Our training-first model means your team builds genuine internal capacity, not dependency on consultants. Through ECONOS Academy and our AI-powered assistant AVA, you stay in control of your data and your compliance journey. Reach out to discuss where you are and what you need next.

Frequently asked questions

What is double materiality in sustainability reporting?

Double materiality means assessing both your business’s impact on the environment and society, and how those environmental and social factors create financial risk or opportunity for your business. Both dimensions are required under CSRD.

When are Romanian companies required to start CSRD reporting?

Most mid-size and large Romanian companies must report for FY2027, with reports due in 2028. Listed companies with over 500 employees began from FY2024, with reports due in 2025.

What frameworks should a Romanian company use for sustainability reporting?

Use CSRD and ESRS as your legal baseline. You can optionally supplement with the Romanian Sustainability Code and GRI guidelines for broader stakeholder alignment and internal benchmarking.

How should companies handle missing data in their sustainability reports?
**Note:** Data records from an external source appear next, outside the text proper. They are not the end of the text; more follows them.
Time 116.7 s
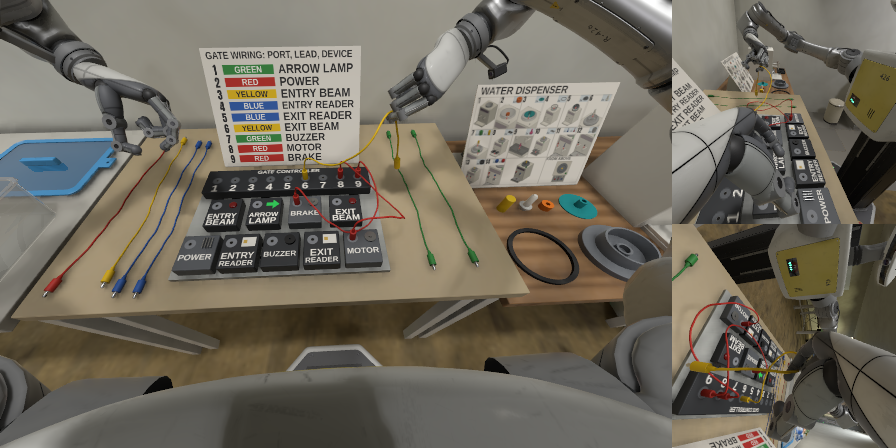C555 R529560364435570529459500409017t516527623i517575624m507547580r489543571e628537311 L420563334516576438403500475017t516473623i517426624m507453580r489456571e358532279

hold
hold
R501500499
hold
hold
If data cannot be collected, explain the gaps clearly in your report and describe a concrete plan to address them within the next three years. Transparency here is better than silence.

What are the benefits of robust sustainability reporting?

Strong reporting increases investor trust, improves market reputation, and links to higher profits and market value based on empirical benchmarks from Romanian listed companies.